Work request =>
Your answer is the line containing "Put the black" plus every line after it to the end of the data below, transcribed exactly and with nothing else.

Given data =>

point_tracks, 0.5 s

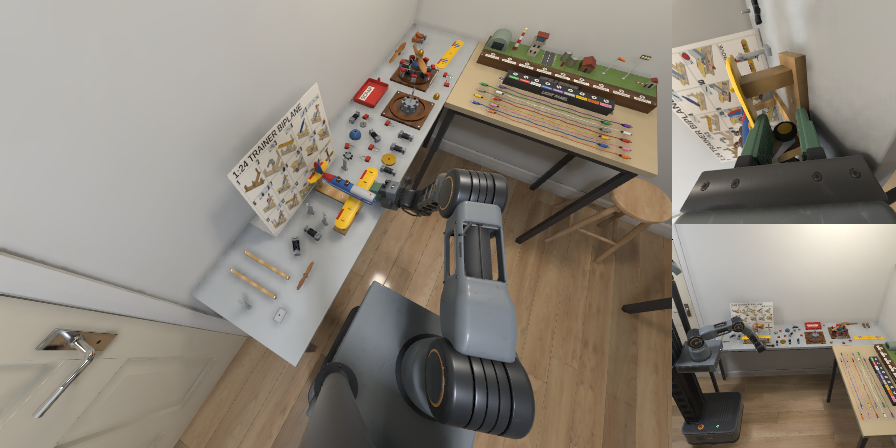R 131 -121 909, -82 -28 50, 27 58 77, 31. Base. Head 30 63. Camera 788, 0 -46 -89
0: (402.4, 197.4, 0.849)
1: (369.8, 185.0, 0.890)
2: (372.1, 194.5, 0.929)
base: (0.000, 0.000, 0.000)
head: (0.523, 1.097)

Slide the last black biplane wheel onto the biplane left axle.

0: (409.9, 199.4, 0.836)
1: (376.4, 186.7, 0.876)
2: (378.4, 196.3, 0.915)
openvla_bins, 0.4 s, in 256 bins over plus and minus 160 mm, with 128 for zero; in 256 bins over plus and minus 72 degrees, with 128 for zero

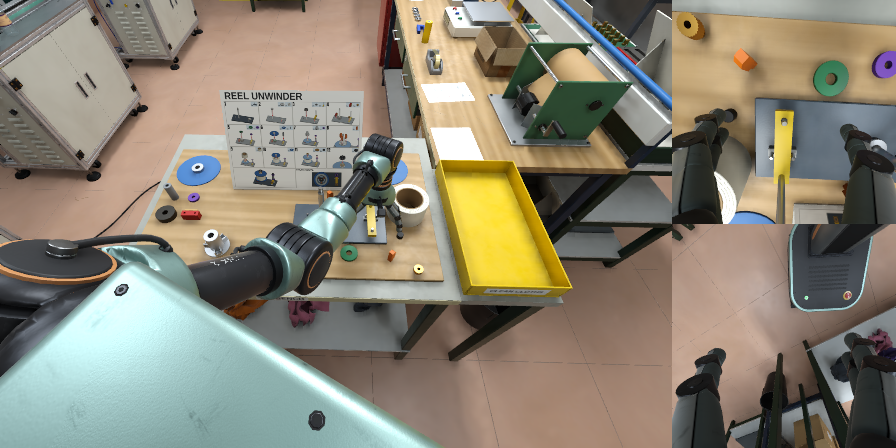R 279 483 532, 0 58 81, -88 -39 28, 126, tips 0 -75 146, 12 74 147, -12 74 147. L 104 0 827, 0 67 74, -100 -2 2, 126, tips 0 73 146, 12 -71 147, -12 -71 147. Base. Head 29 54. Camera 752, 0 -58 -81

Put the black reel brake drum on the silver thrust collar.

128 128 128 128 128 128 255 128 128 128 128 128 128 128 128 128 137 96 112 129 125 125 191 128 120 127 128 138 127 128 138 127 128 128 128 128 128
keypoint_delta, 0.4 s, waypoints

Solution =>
Put the black reel brake drum on the silver thrust collar.

128 128 128 128 128 128 255 128 128 128 128 128 128 128 128 128 137 96 112 129 125 125 191 128 120 127 128 138 127 128 138 127 128 128 128 128 128
keypoint_delta, 0.4 s, waypoints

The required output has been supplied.